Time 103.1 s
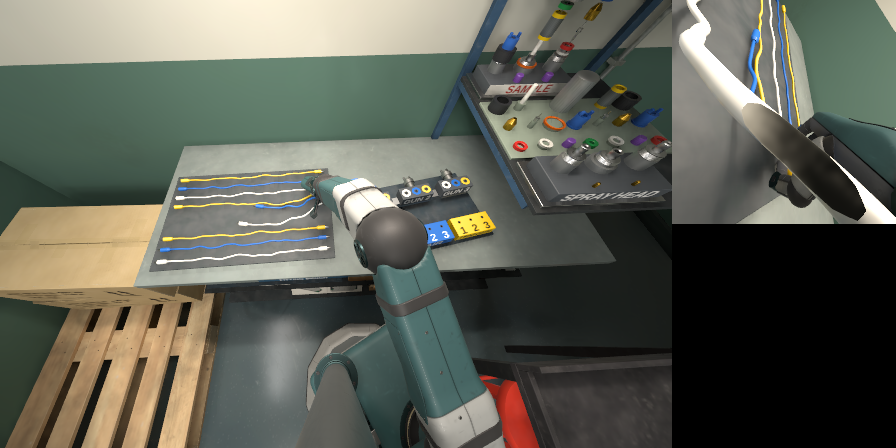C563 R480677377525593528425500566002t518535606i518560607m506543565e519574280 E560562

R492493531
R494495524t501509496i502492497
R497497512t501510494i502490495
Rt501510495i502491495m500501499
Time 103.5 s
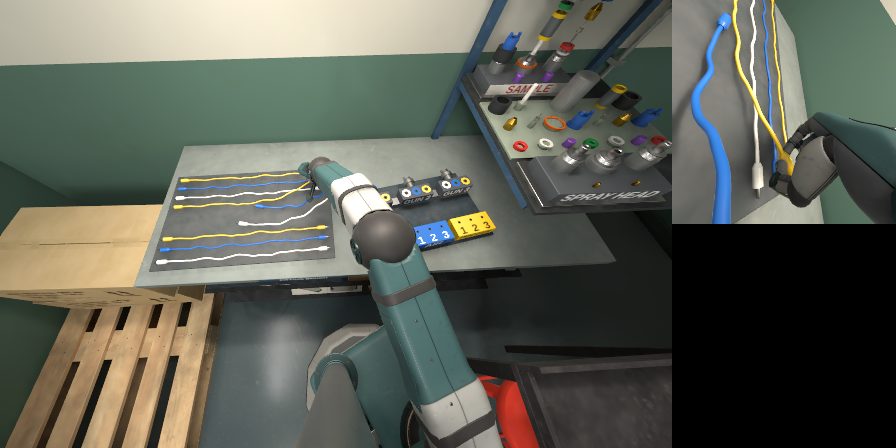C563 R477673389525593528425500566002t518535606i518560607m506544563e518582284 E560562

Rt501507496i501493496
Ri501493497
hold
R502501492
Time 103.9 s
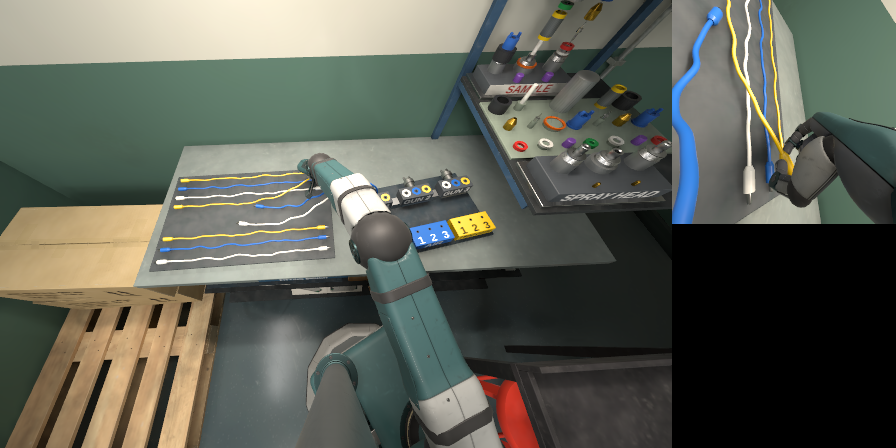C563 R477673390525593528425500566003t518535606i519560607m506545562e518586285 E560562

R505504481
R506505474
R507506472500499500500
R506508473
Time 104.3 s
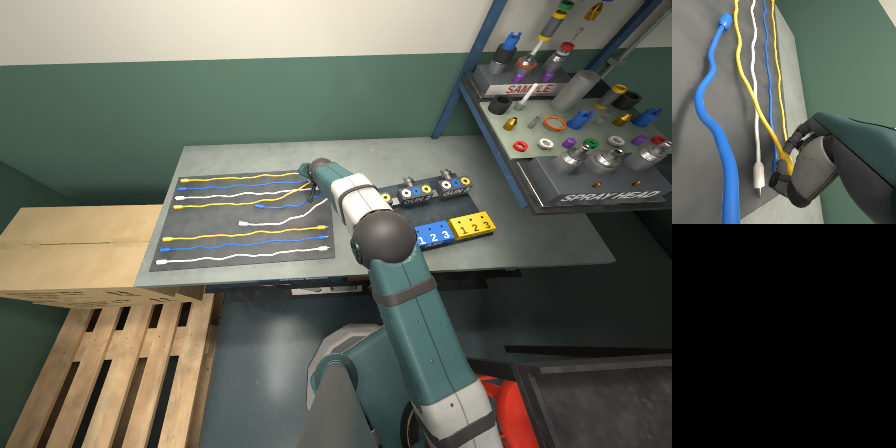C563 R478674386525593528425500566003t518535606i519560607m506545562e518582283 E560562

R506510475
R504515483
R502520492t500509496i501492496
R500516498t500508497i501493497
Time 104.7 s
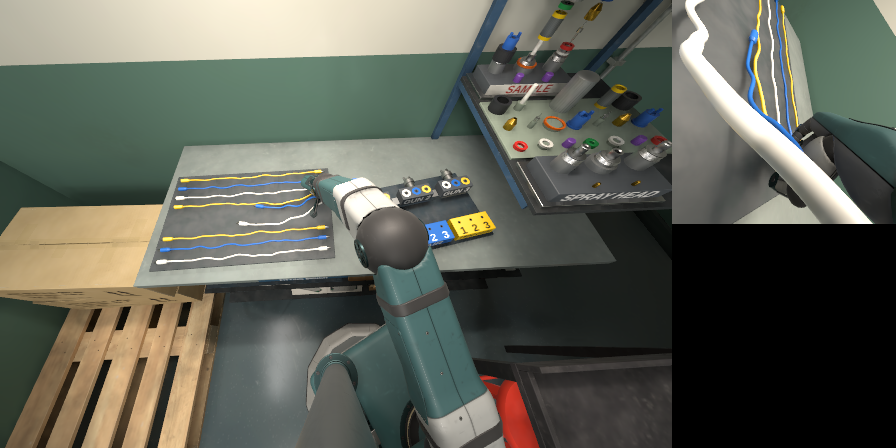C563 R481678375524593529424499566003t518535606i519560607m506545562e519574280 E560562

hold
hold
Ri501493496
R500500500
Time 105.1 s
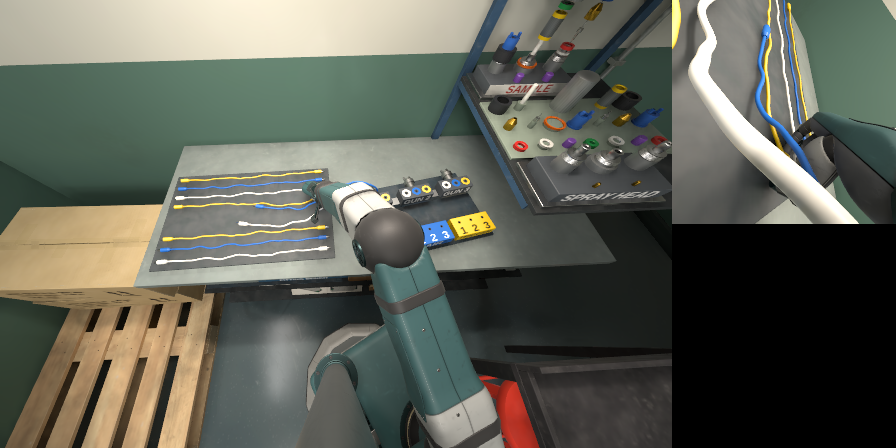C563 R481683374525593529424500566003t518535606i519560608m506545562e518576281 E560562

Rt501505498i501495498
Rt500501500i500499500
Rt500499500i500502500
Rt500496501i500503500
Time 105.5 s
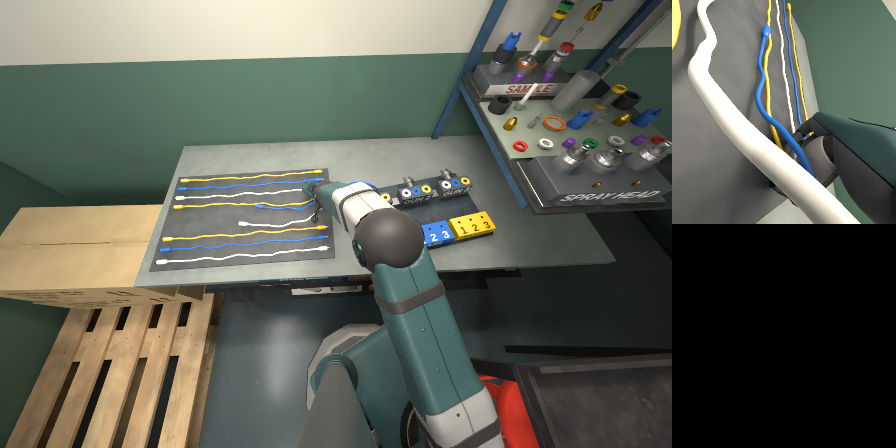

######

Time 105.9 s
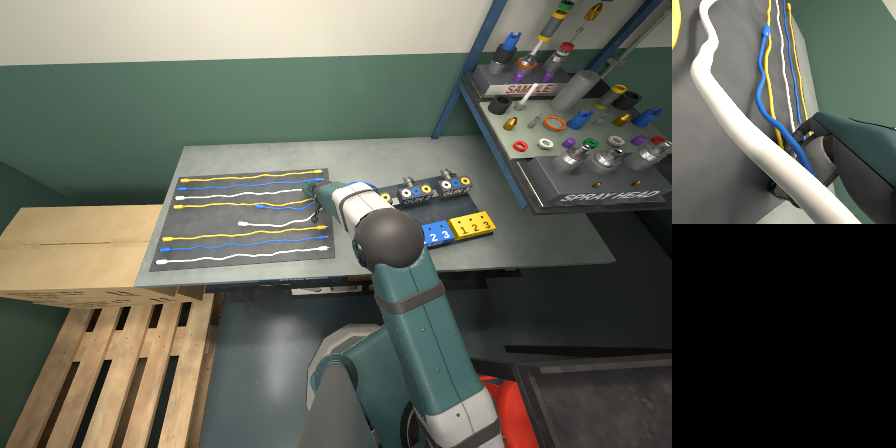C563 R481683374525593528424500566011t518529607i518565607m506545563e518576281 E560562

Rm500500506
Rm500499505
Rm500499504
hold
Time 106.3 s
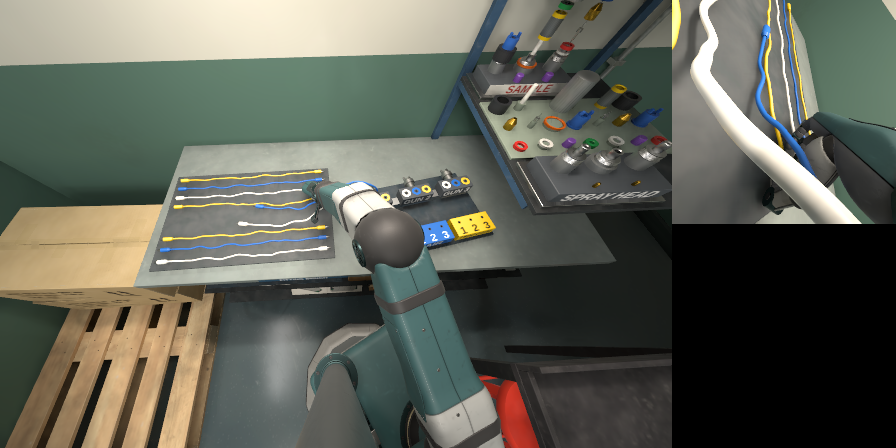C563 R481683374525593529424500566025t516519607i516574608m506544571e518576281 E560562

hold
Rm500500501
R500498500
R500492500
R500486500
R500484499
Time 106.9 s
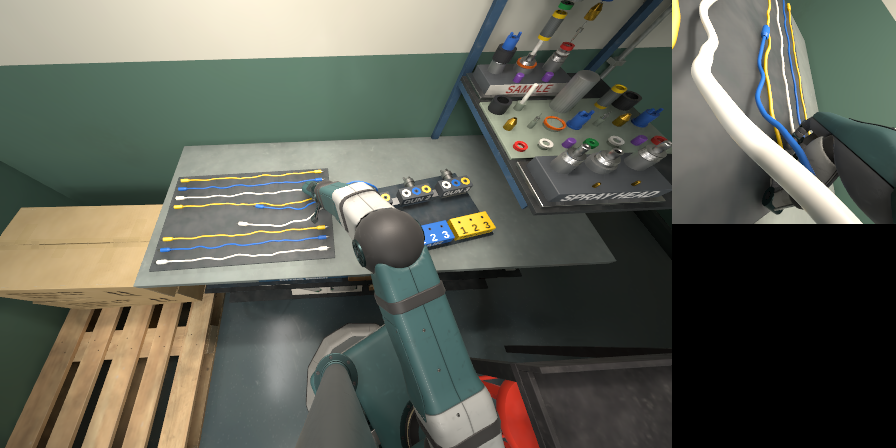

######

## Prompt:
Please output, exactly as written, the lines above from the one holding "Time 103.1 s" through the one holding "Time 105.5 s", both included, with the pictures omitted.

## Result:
Time 103.1 s
C563 R480677377525593528425500566002t518535606i518560607m506543565e519574280 E560562

R492493531
R494495524t501509496i502492497
R497497512t501510494i502490495
Rt501510495i502491495m500501499
Time 103.5 s
C563 R477673389525593528425500566002t518535606i518560607m506544563e518582284 E560562

Rt501507496i501493496
Ri501493497
hold
R502501492
Time 103.9 s
C563 R477673390525593528425500566003t518535606i519560607m506545562e518586285 E560562

R505504481
R506505474
R507506472500499500500
R506508473
Time 104.3 s
C563 R478674386525593528425500566003t518535606i519560607m506545562e518582283 E560562

R506510475
R504515483
R502520492t500509496i501492496
R500516498t500508497i501493497
Time 104.7 s
C563 R481678375524593529424499566003t518535606i519560607m506545562e519574280 E560562

hold
hold
Ri501493496
R500500500
Time 105.1 s
C563 R481683374525593529424500566003t518535606i519560608m506545562e518576281 E560562

Rt501505498i501495498
Rt500501500i500499500
Rt500499500i500502500
Rt500496501i500503500
Time 105.5 s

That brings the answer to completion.